После девятого класса отец повез меня в Ригу к своей троюродной сестре. Он ни разу не сказал: «Это твоя родина, не забывай о своих корнях» или что-то в этом роде. Он понимал, что я совершенно русский, и не пытался меня переделать. Это вообще касалось воспитания в моей семье: я не помню наставлений и указаний, а тем более — дрессуры или накачки. Словом, меня не воспитывали! Так вот, я был очарован Латвией, но еще больше я был очарован отцом: с продавцами сувениров в центре Риги, с буфетчицами в Юрмале, с экскурсоводами в Саласпилсе он говорил на латышском языке! При этом я к своему пятнадцатилетию не знал ни одного слова, даже «привет».
Я не знаю латышского языка и никогда не собирался его учить. Наверное, я должен чувствовать угрызения совести, но их как не было, так и нет. Зато я люблю латышскую литературу (одни стихи Ояра Вациетиса или Майры Асаре чего стоят!), являюсь одним из редакторов «Рижского альманаха» (это объемное ежегодное издание на русском языке выходит в Латвии) и да, перевожу. Конечно, я тот еще переводчик, но когда подстрочники для тебя готовит самый знаменитый писатель Латвии (и обладатель многих российских и международных премий) Сергей Морейно, то любая задача становится выполнимой.
— Детство на берегу океана… Сырость, холод или сплошная романтика? Кем мечтал стать в детстве? Учился плавать в океане? Боялся ли акул и косаток?

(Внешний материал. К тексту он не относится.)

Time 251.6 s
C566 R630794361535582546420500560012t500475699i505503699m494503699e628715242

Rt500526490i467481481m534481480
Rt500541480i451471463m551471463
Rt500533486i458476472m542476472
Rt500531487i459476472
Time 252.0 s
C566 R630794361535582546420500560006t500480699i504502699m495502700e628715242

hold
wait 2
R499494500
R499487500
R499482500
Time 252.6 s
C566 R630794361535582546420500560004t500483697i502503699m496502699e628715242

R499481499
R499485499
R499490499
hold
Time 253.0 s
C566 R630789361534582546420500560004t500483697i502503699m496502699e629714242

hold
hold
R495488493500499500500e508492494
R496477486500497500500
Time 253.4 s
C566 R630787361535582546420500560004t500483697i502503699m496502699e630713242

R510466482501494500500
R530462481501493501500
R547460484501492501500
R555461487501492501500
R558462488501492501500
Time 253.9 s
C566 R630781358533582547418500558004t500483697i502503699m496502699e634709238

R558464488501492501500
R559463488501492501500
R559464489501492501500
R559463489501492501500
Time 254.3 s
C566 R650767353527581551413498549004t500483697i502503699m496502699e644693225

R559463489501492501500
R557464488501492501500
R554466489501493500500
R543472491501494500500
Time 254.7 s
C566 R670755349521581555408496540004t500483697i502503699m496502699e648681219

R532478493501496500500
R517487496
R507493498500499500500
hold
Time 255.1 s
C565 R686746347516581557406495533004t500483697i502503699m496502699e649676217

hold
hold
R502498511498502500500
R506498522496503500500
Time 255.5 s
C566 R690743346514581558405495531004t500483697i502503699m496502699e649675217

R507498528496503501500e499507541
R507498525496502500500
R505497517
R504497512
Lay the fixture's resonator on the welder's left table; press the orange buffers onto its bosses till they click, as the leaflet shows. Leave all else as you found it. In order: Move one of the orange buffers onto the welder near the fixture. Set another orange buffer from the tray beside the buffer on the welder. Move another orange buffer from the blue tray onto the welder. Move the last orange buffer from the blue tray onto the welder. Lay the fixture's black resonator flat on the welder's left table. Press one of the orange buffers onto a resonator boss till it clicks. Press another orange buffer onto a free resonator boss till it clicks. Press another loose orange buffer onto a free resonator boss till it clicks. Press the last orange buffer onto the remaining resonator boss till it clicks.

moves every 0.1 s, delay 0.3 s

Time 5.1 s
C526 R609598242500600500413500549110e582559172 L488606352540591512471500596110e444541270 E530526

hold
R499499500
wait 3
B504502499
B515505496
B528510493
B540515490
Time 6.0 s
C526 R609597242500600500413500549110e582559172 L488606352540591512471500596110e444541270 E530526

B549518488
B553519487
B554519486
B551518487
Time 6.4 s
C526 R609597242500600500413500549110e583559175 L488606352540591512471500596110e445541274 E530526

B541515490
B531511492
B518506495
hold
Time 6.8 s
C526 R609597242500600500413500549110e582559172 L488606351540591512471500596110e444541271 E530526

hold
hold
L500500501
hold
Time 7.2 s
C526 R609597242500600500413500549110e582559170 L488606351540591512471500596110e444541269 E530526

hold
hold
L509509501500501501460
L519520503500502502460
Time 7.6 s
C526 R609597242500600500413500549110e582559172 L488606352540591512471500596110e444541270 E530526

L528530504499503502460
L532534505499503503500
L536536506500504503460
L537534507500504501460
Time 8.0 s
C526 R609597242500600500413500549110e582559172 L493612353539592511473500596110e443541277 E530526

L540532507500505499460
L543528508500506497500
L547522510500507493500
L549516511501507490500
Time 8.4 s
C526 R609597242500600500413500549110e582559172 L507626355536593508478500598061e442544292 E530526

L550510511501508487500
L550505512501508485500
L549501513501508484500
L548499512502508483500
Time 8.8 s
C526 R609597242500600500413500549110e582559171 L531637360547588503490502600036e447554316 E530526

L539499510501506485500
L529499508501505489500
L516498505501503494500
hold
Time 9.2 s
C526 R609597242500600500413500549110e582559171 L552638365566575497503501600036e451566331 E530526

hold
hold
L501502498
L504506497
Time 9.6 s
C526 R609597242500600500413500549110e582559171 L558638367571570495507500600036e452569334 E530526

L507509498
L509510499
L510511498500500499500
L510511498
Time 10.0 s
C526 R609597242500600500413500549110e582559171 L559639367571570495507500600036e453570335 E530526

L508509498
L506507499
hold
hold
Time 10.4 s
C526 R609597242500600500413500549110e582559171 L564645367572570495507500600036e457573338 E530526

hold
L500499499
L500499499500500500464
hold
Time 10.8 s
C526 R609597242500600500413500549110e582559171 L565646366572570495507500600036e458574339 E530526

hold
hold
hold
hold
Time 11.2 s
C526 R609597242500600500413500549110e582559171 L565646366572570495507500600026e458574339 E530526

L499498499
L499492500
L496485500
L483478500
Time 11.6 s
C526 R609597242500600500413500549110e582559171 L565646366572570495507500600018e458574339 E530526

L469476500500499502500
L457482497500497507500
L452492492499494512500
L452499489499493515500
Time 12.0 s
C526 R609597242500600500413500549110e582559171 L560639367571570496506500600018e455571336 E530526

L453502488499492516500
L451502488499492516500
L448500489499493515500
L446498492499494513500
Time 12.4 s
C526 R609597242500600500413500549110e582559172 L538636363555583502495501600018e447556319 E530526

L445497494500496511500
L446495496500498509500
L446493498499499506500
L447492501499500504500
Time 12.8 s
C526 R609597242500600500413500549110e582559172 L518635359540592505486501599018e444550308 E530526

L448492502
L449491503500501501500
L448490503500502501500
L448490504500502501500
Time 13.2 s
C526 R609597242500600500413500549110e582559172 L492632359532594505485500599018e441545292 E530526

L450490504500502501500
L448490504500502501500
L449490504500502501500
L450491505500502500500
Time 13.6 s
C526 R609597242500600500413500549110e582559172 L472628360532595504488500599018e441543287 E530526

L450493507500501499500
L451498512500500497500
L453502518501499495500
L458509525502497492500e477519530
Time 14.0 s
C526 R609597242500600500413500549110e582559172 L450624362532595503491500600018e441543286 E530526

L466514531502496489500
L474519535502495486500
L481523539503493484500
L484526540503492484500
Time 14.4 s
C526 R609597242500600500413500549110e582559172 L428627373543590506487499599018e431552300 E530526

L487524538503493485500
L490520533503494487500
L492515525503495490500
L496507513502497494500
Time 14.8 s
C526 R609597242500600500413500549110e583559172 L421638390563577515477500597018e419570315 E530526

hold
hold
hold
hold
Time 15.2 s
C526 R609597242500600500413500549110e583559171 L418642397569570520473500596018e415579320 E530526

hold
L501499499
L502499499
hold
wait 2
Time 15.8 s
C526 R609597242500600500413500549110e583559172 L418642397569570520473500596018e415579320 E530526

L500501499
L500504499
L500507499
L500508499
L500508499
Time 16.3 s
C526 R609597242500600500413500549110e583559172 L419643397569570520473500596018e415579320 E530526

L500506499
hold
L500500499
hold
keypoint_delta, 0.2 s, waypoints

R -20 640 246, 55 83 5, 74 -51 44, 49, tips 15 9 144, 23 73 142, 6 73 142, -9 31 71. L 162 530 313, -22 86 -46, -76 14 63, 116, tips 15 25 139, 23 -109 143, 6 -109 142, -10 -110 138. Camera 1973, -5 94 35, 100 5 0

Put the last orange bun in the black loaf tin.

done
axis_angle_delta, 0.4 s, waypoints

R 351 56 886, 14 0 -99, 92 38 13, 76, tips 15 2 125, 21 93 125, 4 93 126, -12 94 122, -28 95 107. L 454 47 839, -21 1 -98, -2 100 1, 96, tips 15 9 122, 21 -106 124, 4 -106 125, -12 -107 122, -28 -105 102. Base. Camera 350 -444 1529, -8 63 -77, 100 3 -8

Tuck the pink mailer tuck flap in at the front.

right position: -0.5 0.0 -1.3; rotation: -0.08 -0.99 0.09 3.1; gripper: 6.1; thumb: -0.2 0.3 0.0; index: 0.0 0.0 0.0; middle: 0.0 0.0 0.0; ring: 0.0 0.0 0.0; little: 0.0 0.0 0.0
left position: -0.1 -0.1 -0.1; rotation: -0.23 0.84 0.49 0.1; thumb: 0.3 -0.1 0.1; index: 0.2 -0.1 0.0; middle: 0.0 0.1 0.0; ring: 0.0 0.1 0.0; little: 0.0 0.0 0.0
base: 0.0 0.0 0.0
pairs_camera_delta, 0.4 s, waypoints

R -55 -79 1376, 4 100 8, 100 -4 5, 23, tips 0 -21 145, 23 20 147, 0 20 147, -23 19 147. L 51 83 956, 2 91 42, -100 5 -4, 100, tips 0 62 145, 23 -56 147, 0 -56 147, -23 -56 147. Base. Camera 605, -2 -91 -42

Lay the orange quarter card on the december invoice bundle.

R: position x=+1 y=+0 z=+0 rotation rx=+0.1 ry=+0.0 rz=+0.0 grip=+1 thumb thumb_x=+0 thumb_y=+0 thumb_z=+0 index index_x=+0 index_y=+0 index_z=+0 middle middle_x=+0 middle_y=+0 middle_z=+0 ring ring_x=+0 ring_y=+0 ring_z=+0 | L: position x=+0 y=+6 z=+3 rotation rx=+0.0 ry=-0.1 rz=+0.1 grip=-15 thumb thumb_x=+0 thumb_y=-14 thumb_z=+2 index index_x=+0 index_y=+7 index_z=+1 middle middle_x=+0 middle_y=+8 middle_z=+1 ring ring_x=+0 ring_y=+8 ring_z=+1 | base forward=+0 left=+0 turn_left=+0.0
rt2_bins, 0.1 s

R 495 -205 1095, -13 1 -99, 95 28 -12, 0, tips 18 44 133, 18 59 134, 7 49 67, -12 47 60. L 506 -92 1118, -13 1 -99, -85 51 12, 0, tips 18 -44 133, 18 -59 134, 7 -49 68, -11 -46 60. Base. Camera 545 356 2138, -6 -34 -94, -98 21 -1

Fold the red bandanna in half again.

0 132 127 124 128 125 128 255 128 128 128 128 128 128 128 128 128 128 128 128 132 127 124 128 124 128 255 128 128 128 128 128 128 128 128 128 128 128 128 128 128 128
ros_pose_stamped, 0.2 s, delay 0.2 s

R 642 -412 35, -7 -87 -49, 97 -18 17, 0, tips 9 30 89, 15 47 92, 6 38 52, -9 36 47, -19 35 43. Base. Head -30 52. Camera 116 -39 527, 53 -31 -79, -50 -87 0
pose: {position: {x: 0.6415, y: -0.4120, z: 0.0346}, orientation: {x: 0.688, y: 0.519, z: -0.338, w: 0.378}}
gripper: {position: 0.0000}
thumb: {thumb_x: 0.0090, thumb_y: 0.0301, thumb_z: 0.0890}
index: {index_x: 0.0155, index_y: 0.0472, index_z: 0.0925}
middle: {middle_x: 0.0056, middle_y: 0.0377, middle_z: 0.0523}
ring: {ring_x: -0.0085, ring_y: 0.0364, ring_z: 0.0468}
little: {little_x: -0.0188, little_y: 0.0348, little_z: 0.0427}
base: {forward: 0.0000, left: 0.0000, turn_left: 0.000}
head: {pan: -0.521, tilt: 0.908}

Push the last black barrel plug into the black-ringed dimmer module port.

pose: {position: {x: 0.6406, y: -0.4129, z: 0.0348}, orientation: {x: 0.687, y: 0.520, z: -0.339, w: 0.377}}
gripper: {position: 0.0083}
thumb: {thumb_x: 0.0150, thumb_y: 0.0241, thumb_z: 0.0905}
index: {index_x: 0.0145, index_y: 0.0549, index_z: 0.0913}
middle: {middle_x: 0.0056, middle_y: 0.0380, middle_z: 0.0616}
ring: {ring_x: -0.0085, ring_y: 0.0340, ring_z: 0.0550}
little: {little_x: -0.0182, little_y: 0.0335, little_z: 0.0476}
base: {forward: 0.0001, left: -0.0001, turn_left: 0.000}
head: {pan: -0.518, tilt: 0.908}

— Мне нравится, что я родился во Владивостоке. Это такая… романтика на пустом месте: ты, кажется, ничего не сделал, но уже получил в дар и сопки, и бухту Золотой Рог с кораблями, и Японское море, и даже саму Японию. Да, здорово, конечно, но своего родного города я не помню: отца перевели на строящийся корабль в Ленинград, там у него нашли какую-то болячку, списали на берег и отправили служить в город Киров, в военкомат. Так что мои первые детские воспоминания — кировские. Но благодаря старшим братьям я знаю, что во Владивостоке того времени было очень туго с водой (надо было выстаивать большую очередь к роднику, чтобы заполнить какие-то домашние резервуары), что мальчишки любили купаться в океане, ели дикий лук, исследовали тоннели и башни Владивостокской крепости (военное сооружение, построенное еще в начале ХХ века). А еще мама говорила, что старшие братья всегда с порога угадывали, пришел отец ночевать или остался дежурить на корабле. Это называлось «в квартире морем пахнет». Я так и не понял, что это были за запахи — железа, топлива, дальневосточного ветра, соли…
Акул и косаток я, конечно, боюсь, для этого не надо жить на берегу океана. Профессия… Помню, что хотел подносить сено оленям в зоопарке, а позже — сесть за руль троллейбуса. И еще — я не скучаю по Владивостоку и не мечтаю туда вернуться, потому что он для меня — сказка. Я не хочу, чтобы сказка превратилась в быль.
Когда мне было пять, семья переехала на Южный Урал: отца перевели в здешний военкомат. Получается, что Челябинск — мой родной город, и я очень этому рад.